Esa maestra hermosa de ojos soñadores y de guardapolvo blanco se transformaba en la líder de la Número 1, la barrabrava más “picante” de la Tierra. En cada tiro fallido de algún jugador, una mala infracción o un despeje desopilante, “La Chiquita” se transformaba en un dragón escupiendo fuego con las palabras más obscenas jamás escuchadas. Les salían desde lo más profundo de sus entrañas, y era tanta la fuerza que hacía para que la escuchara aquel al que iba dirigida la puteada que se tenía que sostener el estómago. Era tan evidente la descarga que, después de cada partido, al minuto de haber sonado el silbato, ella volvía a ser la misma ‘seño’ angelical.
A nadie le sorprendía su extraño alter ego. La querían así e incluso la preferían en la tribuna más que en las aulas, porque en aquellas escalinatas era una más de ellos. Mientras que, cuando estaba delante de un pizarrón, era de las que tomaba pruebas sorpresa cuando los pibes se mandaban alguna cagada.
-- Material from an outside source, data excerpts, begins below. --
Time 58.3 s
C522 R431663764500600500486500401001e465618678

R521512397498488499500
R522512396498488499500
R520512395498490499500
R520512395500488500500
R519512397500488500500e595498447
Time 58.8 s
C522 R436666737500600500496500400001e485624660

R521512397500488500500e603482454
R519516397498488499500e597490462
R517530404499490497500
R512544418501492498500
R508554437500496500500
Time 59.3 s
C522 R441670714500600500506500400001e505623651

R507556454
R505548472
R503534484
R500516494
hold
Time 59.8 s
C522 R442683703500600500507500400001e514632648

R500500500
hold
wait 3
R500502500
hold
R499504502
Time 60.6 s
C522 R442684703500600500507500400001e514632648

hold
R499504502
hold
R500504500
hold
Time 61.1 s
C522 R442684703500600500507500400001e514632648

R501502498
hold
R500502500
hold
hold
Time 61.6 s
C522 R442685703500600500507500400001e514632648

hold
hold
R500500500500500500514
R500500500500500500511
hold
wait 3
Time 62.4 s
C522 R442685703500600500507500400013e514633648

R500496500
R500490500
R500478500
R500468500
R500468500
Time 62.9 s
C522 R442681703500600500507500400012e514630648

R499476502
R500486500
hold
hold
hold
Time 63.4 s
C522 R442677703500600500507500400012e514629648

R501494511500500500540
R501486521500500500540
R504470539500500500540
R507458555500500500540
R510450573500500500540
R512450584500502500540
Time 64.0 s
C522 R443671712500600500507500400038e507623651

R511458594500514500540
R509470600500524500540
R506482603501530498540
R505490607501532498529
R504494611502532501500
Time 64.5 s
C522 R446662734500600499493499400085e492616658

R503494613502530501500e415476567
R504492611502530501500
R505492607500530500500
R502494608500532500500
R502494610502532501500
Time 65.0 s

Según decía, su espacio en la cancha era la platea, pegada a la tela y cerca de la salida del túnel, porque “desde la popular no me escucha el árbitro”, decía. Ese era el sector de sus tantas idas y venidas con ceño fruncido y hablando todo el tiempo. “La cancha es su lugar de terapia perfecto”, aseguraban quienes más la conocían.
Su calendario de hincha marchó bien hasta fines de mayo de 2011. El Globo debía jugar el sábado siguiente la final del Torneo del Interior contra San Jorge, en Tucumán. La hinchada había alquilado tres ómnibus para partir todos juntos en la caravana el viernes por la noche, y las expectativas eran enormes.
De soltera siempre fue parte de la comitiva pero esta vez era distinto. “La Chiquita” sentía su rol de madre de familia tironeado por el de hincha. Dos amores compatibles, pero no ese fin de semana.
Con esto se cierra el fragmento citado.